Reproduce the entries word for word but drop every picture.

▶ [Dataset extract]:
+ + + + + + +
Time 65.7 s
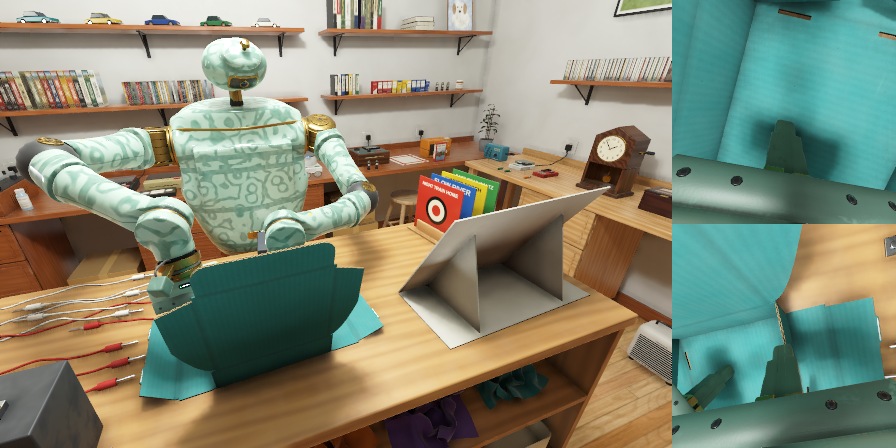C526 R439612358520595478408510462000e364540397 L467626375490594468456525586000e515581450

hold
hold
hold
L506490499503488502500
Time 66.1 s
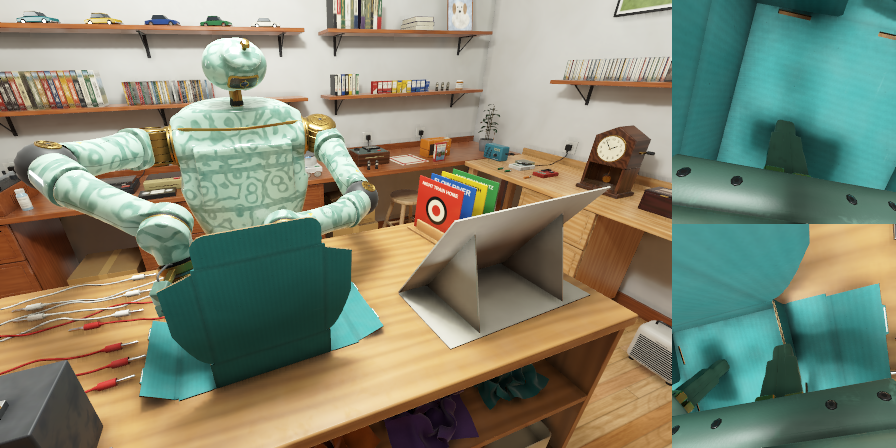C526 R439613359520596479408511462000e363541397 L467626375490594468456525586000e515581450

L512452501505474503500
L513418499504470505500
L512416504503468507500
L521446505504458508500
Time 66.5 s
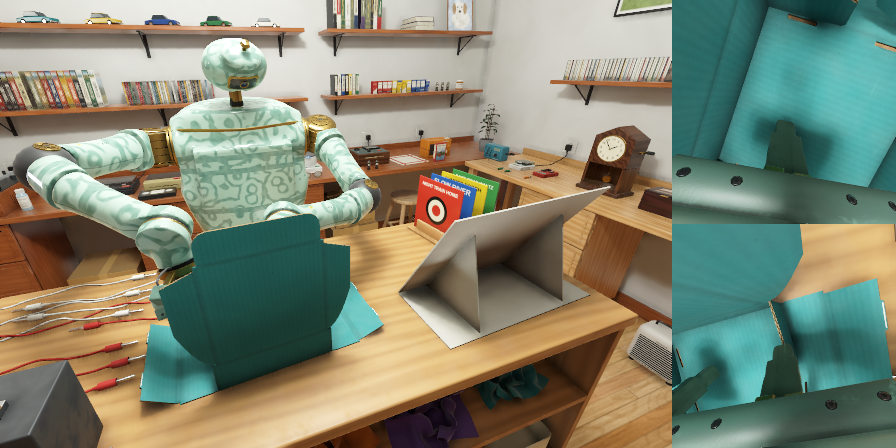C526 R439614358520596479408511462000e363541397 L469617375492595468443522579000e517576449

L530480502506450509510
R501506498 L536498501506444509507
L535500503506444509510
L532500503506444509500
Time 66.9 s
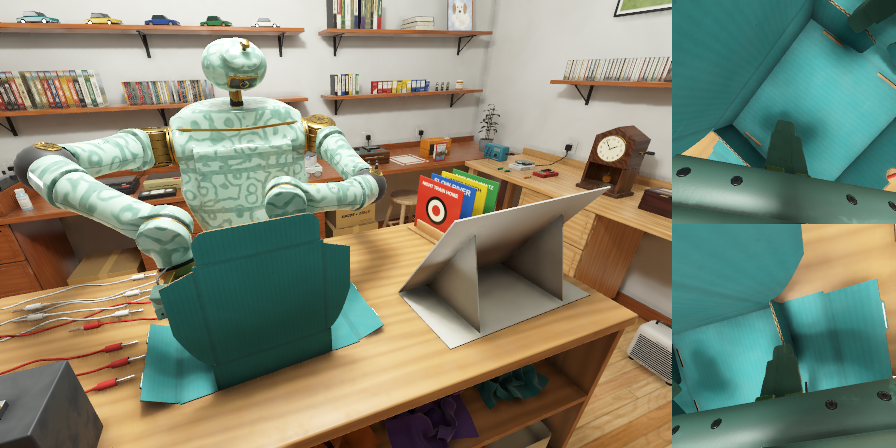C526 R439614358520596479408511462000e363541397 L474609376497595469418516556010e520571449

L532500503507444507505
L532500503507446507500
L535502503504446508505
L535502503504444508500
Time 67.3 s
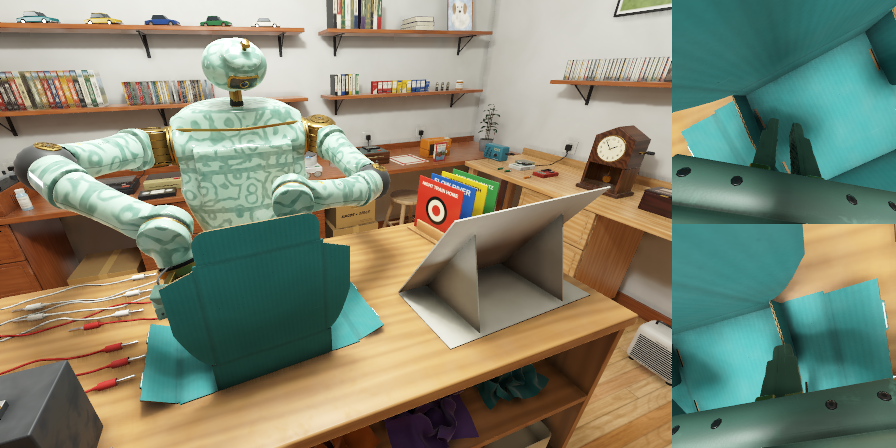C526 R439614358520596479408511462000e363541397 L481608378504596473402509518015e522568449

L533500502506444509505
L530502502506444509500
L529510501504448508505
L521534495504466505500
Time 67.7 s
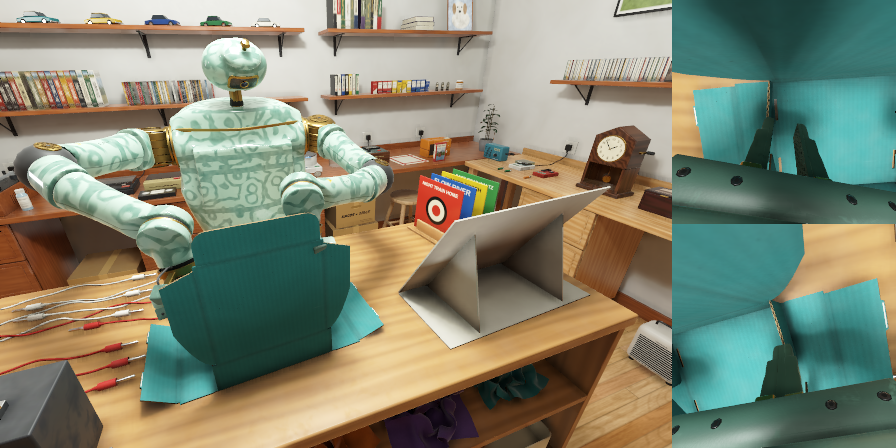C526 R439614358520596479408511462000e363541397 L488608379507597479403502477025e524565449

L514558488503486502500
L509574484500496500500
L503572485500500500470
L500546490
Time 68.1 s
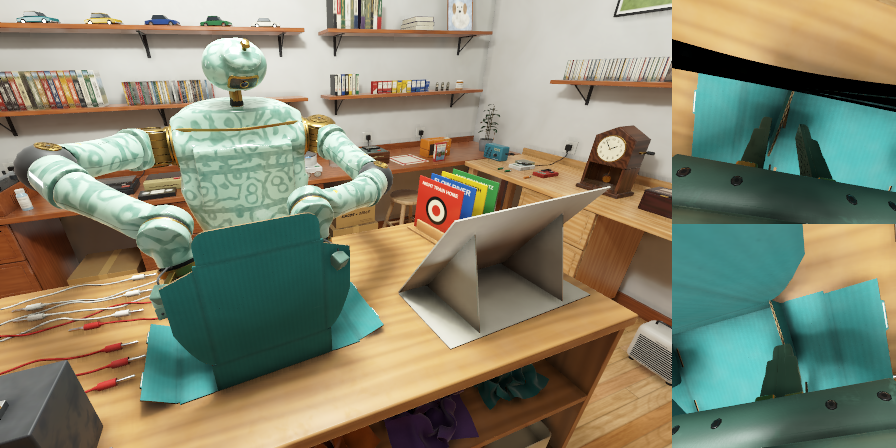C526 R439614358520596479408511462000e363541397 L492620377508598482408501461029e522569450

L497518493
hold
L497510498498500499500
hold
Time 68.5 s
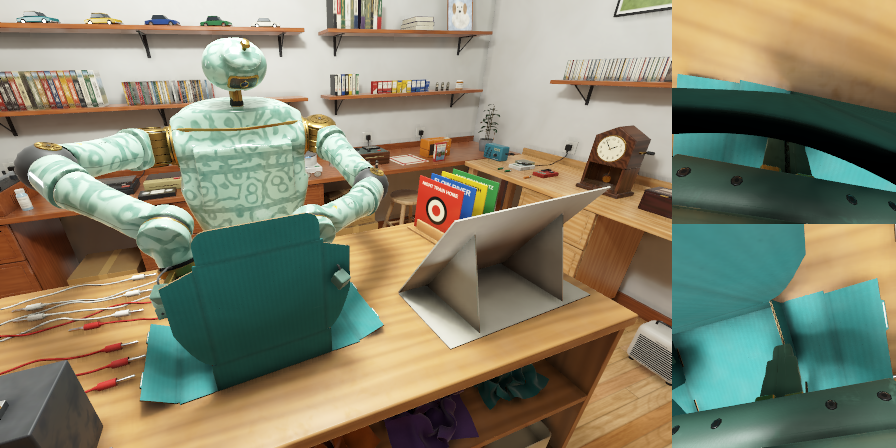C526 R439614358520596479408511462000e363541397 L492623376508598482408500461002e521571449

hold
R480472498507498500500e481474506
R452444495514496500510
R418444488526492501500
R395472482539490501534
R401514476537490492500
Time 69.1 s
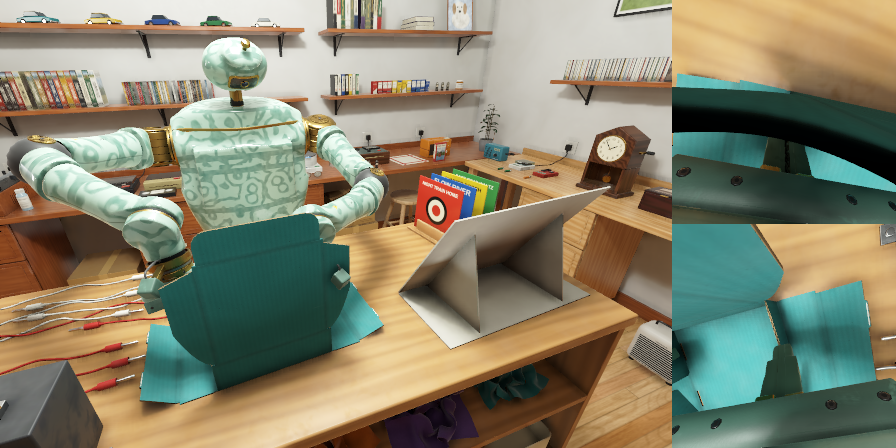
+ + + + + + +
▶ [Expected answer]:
Time 65.7 s
C526 R439612358520595478408510462000e364540397 L467626375490594468456525586000e515581450

hold
hold
hold
L506490499503488502500
Time 66.1 s
C526 R439613359520596479408511462000e363541397 L467626375490594468456525586000e515581450

L512452501505474503500
L513418499504470505500
L512416504503468507500
L521446505504458508500
Time 66.5 s
C526 R439614358520596479408511462000e363541397 L469617375492595468443522579000e517576449

L530480502506450509510
R501506498 L536498501506444509507
L535500503506444509510
L532500503506444509500
Time 66.9 s
C526 R439614358520596479408511462000e363541397 L474609376497595469418516556010e520571449

L532500503507444507505
L532500503507446507500
L535502503504446508505
L535502503504444508500
Time 67.3 s
C526 R439614358520596479408511462000e363541397 L481608378504596473402509518015e522568449

L533500502506444509505
L530502502506444509500
L529510501504448508505
L521534495504466505500
Time 67.7 s
C526 R439614358520596479408511462000e363541397 L488608379507597479403502477025e524565449

L514558488503486502500
L509574484500496500500
L503572485500500500470
L500546490
Time 68.1 s
C526 R439614358520596479408511462000e363541397 L492620377508598482408501461029e522569450

L497518493
hold
L497510498498500499500
hold
Time 68.5 s
C526 R439614358520596479408511462000e363541397 L492623376508598482408500461002e521571449

hold
R480472498507498500500e481474506
R452444495514496500510
R418444488526492501500
R395472482539490501534
R401514476537490492500
Time 69.1 s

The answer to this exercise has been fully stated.